Why? You’ve never done anything before.
Well, maybe it’s time.
No way. Take the jet.
I’m scum.
Well, yes, you are. But you’re rich scum.
I can live with that.
The dog tags and Jefferson Pardee’s notebook lay on the coffee table, threatening to set off another fusillade of doubt and condemnation. Tuck lay back on the rattan couch and turned on the television to escape the noise in his mind. Skinny Asian guys were beating the snot out of each other in a kickboxing match from the Philippines. The Malaysian channel was showing how to fillet a schnauzer. The cooking show reminded him of surgery, and surgery reminded him that there was a beautiful island girl lying in the clinic, recovering from an unnecessary major surgery that he could have prevented. Definitely kickboxing.
He was just getting into the rhythm of the violence when the bat came through the window and made an awkward swinging landing on one of the bungalow’s open rafters. Tuck lost his breath for a minute, thinking there might just be a wild animal in his house. Then he saw the sunglasses.
Roberto steadied himself into a slightly swinging upside-down hang.
Tuck sighed. “Please just be a bat in sunglasses tonight. Please.”
Thankfully, the bat said nothing. The sunglasses were sliding off his nose.
“How do you fly in those things?” Tuck said, thinking out loud.
“They’re aviators.”
“Of course,” Tuck said. The bat had indeed changed from rhinestone glasses to aviators, but once you accept a talking bat, the leap to a talking bat with an eyewear wardrobe is a short one.
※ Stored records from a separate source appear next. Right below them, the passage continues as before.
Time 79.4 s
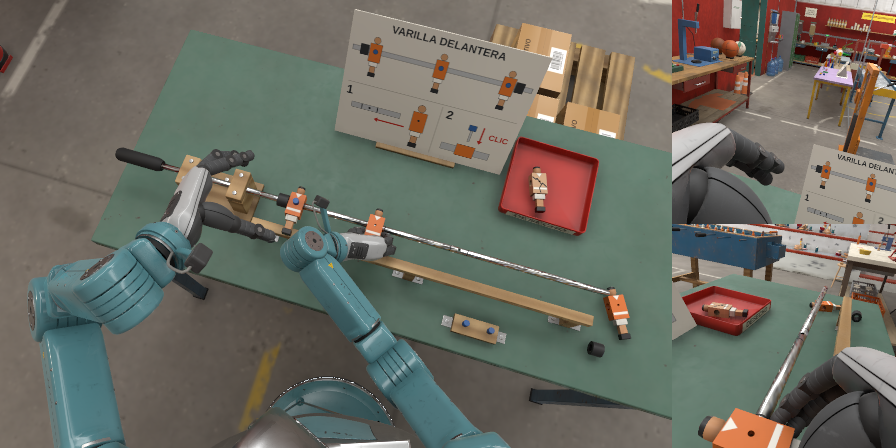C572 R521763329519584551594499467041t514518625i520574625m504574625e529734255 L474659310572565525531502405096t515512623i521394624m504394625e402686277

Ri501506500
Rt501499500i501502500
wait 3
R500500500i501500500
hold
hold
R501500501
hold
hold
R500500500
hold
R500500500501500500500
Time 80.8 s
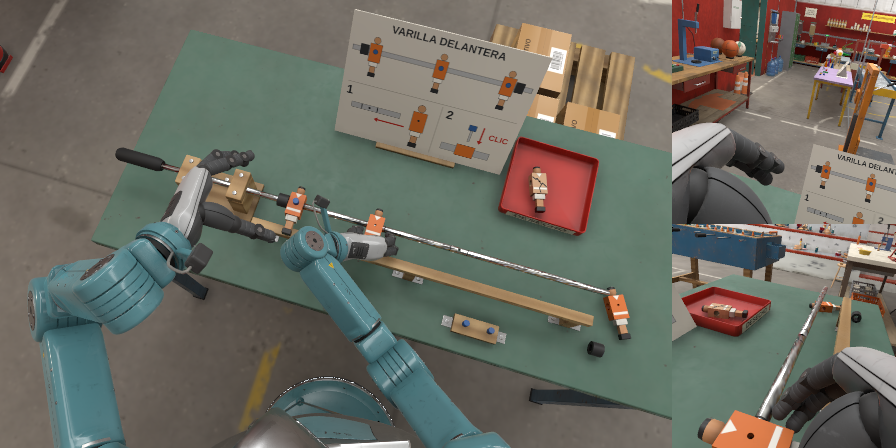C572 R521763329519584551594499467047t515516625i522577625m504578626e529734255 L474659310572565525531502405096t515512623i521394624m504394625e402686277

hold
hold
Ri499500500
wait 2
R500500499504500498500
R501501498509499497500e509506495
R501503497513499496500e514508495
Roberto dropped from the rafter and took wing just before he hit the floor. Two beats of his wings and he was on the coffee table, as awkward in his spiderlike crawl as he was graceful in the air. With his wing claw, he raked at Jefferson Pardee’s notebook until it was open to the middle, then he launched himself and flew out the window.
Tuck picked up the notebook and read what Pardee had written. Tuck had missed this page when he had looked at the notebook before. This page had been stuck to the one before it; the bat’s clawing had revealed it. It was a list of leads that Pardee had made for the story he had been working on. The second item read: “What happened to the first pilot, James Sommers? Call immigration in Yap and Guam.” Tuck flipped through the notebook to see if he had missed something else. Had Pardee found out? Of course he had. He’d found out and he’d followed Sommers to the last place anyone had seen him. But where was Pardee? His notebook hadn’t come to the island without him.
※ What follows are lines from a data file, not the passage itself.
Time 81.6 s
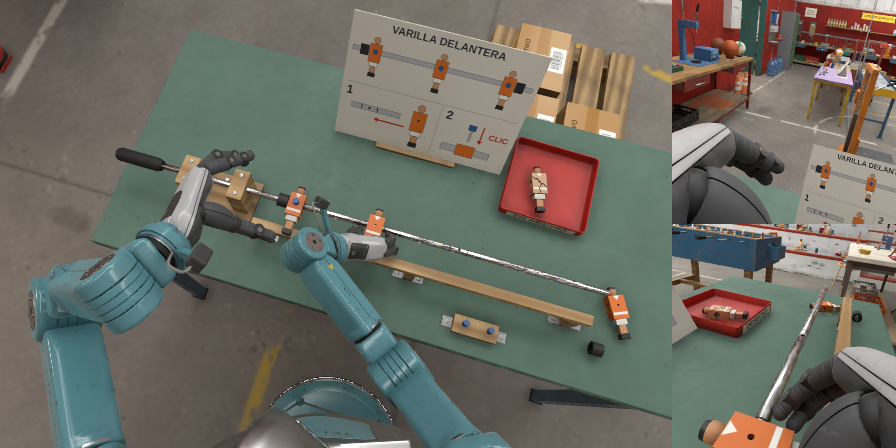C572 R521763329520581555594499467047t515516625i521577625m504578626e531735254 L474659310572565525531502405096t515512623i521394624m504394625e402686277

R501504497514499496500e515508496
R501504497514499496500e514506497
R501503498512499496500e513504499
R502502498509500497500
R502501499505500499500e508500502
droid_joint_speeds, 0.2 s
Tuck went through the notebook three more times. There were some foreign names and phone numbers. Something that looked like a packing list for a trip. Some notes on the background of Sebastian Curtis. Notes to check up on Japanese with guns. The word “Learjet” underlined three times. And nothing else. There didn’t seem to be any organizational form to the notes. Just random facts, names, places, and dates. Dates? Tuck went through it once more. On the third page in, all by itself, was printed: “Alualu, Sept. 9.”
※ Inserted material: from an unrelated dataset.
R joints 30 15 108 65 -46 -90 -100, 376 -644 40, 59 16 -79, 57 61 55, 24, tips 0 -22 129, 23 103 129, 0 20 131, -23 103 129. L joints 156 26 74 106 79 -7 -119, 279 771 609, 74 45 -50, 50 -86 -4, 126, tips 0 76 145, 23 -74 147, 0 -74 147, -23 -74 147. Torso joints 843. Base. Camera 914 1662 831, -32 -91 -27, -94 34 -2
Tuck ran to the nightstand drawer, where the Curtises had left him a calendar. He counted back the days to the ninth and tried to put events to days. The ship had arrived on the ninth, and the morning of the tenth he had made his first flight. Jefferson Pardee could be lying in the clinic right now, wondering where in the hell his kidney was. If he was, Tuck needed to see him.
Tuck looked in the closet for something dark to wear. This was going to be different than sneaking out to the village. There were no buildings between the guards’ quarters and the clinic, no trees, nothing but seventy-five yards of open compound. Darkness would be his only cover.